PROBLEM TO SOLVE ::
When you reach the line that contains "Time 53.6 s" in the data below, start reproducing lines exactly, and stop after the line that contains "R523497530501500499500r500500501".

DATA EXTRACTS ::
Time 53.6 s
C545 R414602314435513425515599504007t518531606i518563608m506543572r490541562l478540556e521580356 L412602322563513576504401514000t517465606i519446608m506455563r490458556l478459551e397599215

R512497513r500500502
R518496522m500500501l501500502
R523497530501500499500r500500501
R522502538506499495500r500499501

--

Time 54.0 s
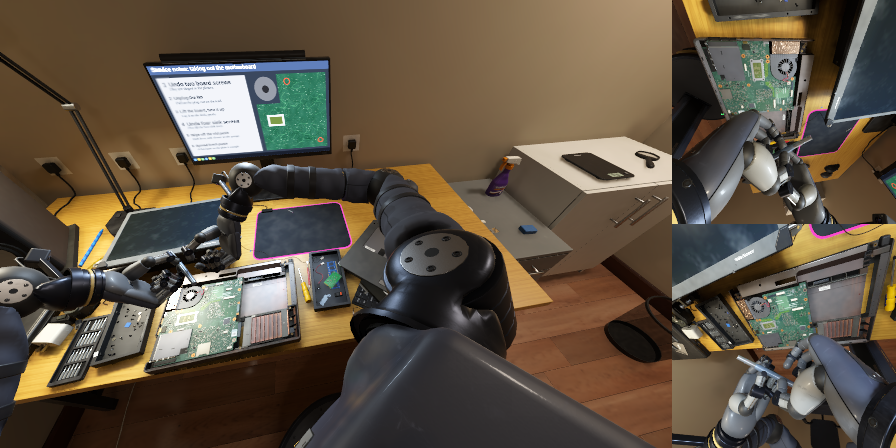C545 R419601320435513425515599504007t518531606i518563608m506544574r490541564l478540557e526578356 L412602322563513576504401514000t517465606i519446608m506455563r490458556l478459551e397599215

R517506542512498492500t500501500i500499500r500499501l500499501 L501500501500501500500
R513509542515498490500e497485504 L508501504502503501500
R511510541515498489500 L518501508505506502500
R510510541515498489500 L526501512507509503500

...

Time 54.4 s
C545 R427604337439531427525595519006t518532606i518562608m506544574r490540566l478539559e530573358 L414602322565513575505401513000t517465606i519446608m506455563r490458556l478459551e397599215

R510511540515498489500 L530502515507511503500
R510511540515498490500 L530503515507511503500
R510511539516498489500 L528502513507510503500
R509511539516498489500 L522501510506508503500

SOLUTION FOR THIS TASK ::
Time 53.6 s
C545 R414602314435513425515599504007t518531606i518563608m506543572r490541562l478540556e521580356 L412602322563513576504401514000t517465606i519446608m506455563r490458556l478459551e397599215

R512497513r500500502
R518496522m500500501l501500502
R523497530501500499500r500500501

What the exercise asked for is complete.